Is there any more to say? 
 
Only that Poe's abysmal theory - and I'm using that word in the literary-philosophical sense - of the imp of the perverse is, as fearful thoughts go, one that I like very much; it might not be quite as chilling as he intended, but it certainly makes one question one's own self-destructive tendencies and the desire to deliberately give the game away as it were [7].    
 
It's surely better to think we confess our sins not from guilt or a moral sense of right and wrong (conscience) but from perversity; I for one would rather have a little imp on my shoulder than that annoying little twat Jiminy Cricket.  
 
 
Notes
 
[1] All quotes from and references to 'The Imp of the Perverse' are to the version published in this edition of Poe's tales which can be read free online by clicking here
      The tale first appeared in the July 1845 issue of Graham's Magazine (Vol. XXVIII). 
 
[2] I'm assuming that Poe decided on the figure of an imp rather than that of a demon or some othersupernatural entity because it might be read as short for impulse (i.e., a strong and sudden urge to act). It might also suggest the related term impetus (i.e., a force which drives something forward).  
 
[3] Antonin Artaud first used the phrase corps sans organes in his 1947 radio play known in English as To Have Done with the Judgment of God, describing it as a state of liberation from imposed structures and automatic reactions, allowing for true freedom. It was later developed as a philosophical concept by Gilles Deleuze and Félix Guattari in their two-volume study of capitalism and schizophrenia: L'anti-Œdipe (1972) and Mille Plateaux (1980). 

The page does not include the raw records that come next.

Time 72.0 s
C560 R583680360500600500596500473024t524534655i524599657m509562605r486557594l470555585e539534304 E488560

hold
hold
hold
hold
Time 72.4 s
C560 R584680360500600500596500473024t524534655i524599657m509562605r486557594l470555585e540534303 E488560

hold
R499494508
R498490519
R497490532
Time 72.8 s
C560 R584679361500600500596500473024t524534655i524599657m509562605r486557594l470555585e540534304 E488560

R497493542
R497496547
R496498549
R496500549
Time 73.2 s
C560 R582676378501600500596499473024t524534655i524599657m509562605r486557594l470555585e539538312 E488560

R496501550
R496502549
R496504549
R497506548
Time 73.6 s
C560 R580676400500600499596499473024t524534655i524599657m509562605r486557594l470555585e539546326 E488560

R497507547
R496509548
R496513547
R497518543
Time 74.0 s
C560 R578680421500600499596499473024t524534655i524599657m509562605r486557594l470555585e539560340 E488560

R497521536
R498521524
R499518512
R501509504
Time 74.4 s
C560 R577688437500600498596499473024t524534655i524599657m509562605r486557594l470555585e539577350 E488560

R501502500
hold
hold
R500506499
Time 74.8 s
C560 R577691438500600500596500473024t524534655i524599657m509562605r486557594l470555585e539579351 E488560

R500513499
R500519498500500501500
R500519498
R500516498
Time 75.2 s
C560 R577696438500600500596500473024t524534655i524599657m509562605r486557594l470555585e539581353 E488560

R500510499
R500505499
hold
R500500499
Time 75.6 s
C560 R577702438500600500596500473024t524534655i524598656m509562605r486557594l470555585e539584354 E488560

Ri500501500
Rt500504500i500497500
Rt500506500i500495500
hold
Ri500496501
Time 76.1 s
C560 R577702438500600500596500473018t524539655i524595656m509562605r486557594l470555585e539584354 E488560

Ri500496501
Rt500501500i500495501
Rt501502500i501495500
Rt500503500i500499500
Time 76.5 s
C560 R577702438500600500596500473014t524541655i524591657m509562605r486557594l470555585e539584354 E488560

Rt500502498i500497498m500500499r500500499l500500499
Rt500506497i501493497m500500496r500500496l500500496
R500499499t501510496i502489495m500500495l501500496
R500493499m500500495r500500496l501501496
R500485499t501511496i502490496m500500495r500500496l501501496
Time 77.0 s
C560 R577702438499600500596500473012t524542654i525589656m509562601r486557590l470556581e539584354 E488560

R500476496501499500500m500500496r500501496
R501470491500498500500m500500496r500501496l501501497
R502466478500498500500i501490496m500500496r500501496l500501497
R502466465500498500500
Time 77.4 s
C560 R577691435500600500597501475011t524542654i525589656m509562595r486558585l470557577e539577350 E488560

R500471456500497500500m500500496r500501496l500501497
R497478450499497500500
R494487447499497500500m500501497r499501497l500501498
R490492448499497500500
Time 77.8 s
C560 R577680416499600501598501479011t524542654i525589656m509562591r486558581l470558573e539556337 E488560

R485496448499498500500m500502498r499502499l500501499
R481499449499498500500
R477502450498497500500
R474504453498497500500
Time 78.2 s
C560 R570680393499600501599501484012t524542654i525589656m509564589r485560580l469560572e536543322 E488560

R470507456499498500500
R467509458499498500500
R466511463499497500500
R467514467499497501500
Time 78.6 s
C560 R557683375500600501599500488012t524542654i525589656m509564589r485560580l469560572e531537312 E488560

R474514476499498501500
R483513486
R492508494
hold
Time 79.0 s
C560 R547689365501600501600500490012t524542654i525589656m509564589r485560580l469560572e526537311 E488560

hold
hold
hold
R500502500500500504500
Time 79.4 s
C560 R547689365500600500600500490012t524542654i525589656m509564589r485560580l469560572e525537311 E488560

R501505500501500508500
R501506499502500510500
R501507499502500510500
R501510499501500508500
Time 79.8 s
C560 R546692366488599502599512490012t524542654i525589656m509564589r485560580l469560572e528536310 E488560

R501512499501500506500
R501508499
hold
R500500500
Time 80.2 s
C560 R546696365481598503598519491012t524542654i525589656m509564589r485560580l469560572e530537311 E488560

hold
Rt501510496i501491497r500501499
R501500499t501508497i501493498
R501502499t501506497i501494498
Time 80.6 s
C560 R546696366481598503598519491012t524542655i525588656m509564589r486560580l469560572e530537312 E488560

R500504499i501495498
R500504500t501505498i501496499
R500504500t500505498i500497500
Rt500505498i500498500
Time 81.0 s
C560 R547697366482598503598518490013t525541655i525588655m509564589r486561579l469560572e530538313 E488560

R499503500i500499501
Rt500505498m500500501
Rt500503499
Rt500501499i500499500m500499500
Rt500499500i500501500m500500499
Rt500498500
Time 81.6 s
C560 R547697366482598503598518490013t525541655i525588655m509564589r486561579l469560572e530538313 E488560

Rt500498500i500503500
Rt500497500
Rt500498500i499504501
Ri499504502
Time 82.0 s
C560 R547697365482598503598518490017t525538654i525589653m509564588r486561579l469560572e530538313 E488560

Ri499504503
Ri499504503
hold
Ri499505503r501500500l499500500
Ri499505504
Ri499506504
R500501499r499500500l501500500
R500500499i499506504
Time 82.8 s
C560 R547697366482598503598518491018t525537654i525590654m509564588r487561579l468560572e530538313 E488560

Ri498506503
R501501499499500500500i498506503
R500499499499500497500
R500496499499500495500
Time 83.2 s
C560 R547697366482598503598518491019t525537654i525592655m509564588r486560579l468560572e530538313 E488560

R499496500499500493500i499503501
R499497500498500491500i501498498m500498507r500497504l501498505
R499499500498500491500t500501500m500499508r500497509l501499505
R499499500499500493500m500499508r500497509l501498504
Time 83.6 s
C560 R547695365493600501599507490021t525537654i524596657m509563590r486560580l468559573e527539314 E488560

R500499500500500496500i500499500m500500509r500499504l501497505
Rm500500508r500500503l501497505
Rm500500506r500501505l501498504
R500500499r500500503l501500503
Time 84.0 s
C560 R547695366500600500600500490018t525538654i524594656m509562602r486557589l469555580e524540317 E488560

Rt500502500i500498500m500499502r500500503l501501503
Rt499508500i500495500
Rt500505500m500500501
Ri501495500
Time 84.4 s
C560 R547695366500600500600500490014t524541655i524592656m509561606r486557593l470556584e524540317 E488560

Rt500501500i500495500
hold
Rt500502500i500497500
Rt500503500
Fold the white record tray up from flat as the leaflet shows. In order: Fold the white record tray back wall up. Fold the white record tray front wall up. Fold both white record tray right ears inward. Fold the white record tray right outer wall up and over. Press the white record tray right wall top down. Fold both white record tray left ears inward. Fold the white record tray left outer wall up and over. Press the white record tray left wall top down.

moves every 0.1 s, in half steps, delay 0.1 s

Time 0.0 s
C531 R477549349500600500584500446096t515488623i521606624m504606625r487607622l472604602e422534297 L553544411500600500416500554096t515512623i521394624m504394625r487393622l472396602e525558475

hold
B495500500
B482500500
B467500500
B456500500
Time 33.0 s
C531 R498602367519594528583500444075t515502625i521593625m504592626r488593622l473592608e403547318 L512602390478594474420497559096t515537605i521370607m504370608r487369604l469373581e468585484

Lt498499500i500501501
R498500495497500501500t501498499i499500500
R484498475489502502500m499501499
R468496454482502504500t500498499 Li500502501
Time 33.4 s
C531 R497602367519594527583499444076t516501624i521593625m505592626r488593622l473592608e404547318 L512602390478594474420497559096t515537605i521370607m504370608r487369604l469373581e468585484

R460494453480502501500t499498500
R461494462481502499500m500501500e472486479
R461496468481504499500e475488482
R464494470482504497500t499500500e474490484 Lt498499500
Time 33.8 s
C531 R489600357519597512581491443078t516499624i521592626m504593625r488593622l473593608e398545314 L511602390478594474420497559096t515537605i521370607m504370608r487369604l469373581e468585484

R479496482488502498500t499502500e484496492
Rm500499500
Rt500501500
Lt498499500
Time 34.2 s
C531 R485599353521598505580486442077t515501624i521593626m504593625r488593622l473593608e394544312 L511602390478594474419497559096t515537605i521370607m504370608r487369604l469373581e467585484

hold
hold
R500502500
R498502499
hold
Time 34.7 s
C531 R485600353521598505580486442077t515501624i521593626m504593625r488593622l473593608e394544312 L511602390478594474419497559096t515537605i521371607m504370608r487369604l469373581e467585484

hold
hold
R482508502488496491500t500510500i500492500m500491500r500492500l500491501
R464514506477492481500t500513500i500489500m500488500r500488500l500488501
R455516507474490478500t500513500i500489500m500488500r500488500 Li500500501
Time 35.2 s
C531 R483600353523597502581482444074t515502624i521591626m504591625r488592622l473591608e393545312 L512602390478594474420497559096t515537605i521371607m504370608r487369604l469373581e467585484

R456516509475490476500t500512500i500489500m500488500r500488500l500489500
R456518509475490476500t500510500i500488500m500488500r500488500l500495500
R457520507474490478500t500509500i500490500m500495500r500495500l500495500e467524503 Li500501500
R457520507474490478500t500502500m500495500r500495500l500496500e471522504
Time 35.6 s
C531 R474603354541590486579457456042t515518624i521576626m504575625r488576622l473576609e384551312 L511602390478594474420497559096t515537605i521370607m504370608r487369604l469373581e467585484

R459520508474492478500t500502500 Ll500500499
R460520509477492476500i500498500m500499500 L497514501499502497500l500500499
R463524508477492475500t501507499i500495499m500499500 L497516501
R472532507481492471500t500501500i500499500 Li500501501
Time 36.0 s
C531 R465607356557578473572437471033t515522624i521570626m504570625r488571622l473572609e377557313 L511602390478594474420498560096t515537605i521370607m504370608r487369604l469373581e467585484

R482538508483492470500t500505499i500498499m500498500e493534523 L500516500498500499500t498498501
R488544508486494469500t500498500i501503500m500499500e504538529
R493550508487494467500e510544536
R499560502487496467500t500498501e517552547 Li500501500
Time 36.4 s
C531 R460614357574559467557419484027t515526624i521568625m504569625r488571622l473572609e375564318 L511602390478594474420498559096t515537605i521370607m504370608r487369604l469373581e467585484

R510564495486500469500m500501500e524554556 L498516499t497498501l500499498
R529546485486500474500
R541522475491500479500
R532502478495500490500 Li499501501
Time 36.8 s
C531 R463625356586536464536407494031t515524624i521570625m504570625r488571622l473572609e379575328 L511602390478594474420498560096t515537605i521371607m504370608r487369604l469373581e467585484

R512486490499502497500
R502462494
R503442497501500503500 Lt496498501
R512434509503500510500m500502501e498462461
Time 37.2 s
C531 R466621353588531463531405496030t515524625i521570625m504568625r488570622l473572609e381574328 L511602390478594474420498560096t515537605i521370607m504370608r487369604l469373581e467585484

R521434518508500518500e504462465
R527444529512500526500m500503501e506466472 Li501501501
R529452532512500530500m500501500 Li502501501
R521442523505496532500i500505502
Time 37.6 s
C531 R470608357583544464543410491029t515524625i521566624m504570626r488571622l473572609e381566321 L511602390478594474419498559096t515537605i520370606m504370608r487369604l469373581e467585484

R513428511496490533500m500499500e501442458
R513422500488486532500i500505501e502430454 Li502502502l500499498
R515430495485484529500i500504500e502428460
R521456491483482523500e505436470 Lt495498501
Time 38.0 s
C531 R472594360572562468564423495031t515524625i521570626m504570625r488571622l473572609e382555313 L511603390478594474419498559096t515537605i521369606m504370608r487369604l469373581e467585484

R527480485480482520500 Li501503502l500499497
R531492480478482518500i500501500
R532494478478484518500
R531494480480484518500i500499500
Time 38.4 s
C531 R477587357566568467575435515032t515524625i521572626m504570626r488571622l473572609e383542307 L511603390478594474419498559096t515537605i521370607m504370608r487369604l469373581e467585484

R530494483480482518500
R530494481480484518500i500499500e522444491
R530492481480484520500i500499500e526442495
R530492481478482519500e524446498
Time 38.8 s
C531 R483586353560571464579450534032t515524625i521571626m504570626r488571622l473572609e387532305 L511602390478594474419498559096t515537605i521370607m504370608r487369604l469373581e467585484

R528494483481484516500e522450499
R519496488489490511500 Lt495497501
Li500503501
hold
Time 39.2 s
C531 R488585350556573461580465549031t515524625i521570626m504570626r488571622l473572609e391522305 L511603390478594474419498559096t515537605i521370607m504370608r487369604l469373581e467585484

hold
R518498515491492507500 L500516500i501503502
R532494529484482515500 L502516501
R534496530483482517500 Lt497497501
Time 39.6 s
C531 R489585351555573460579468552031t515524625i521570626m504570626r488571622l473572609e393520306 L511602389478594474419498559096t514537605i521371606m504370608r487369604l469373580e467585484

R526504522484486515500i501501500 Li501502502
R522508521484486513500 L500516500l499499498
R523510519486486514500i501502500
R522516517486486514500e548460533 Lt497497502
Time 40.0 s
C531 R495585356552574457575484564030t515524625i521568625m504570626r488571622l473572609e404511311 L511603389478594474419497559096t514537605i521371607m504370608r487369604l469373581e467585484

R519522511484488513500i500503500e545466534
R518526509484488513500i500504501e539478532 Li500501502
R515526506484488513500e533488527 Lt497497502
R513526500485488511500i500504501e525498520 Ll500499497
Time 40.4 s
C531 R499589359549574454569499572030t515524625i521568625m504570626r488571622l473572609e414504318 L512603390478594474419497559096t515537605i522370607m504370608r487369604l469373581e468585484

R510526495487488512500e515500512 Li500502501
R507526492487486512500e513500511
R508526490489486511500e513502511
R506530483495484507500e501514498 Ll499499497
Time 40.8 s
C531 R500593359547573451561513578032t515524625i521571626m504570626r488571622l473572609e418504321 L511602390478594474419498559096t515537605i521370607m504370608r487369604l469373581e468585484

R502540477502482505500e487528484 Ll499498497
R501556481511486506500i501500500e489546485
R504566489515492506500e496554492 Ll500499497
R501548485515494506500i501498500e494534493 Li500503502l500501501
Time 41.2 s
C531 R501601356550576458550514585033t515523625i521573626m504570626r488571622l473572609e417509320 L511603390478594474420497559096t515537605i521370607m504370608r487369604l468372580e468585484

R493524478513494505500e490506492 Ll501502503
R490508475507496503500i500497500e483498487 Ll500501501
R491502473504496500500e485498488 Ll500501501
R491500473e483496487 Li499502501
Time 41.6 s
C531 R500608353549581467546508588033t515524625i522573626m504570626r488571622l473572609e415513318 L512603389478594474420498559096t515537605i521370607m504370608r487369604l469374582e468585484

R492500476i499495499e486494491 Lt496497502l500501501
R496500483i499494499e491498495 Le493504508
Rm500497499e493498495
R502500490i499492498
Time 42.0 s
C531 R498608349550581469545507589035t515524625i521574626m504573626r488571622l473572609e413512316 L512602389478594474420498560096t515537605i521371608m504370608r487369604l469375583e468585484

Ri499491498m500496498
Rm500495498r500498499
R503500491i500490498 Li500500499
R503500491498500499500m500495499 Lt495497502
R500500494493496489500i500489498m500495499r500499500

      Nietzsche first used the phrase Gott ist tot in Die fröhliche Wissenschaft (1882), III. 125. It quickly became so well associated with him that it has almost become his catchphrase.
 
[4] Upon seeing someone make for the exit in the middle of a talk he was giving about his life as a dandy in the underworld, Horsley magnificently said: 'Don't go, I'll say the opposite if it will make you love me.' 
 
[5] Only joking. And in fact I have already written about this topic; see the post of 14 June 2014: click here. The narrator of Poe's tale does provide a nice description of procrastination for those who are interested: 
      "We have a task before us which must be speedily performed. We know that it will be ruinous to make delay. The most important crisis of our life calls, trumpet-tongued, for immediate energy and action. We glow, we are consumed with eagerness to commence the work, with the anticipation of whose glorious result our whole souls are on fire. It must, it shall be undertaken to-day, and yet we put it off until to-morrow; and why? There is no answer, except that we feel perverse using the word with no comprehension of the principle."   
 
[6] I'm referring to the Bow Wow Wow song 'Sexy Eiffel Towers' which first appeared on Your Cassette Pet (EMI Records, 1980) and, later, on the compilation album Girl Bites Dog (Parlophone Records, 1993): click here.  
 
[7] I think it may be stretching things to suggest that Poe's fictional theory of the imp of the perverse anticipates Freud's psychoanalytic concept of the death drive, but, nevertheless, several commentators have been quick to see and insist upon a connection.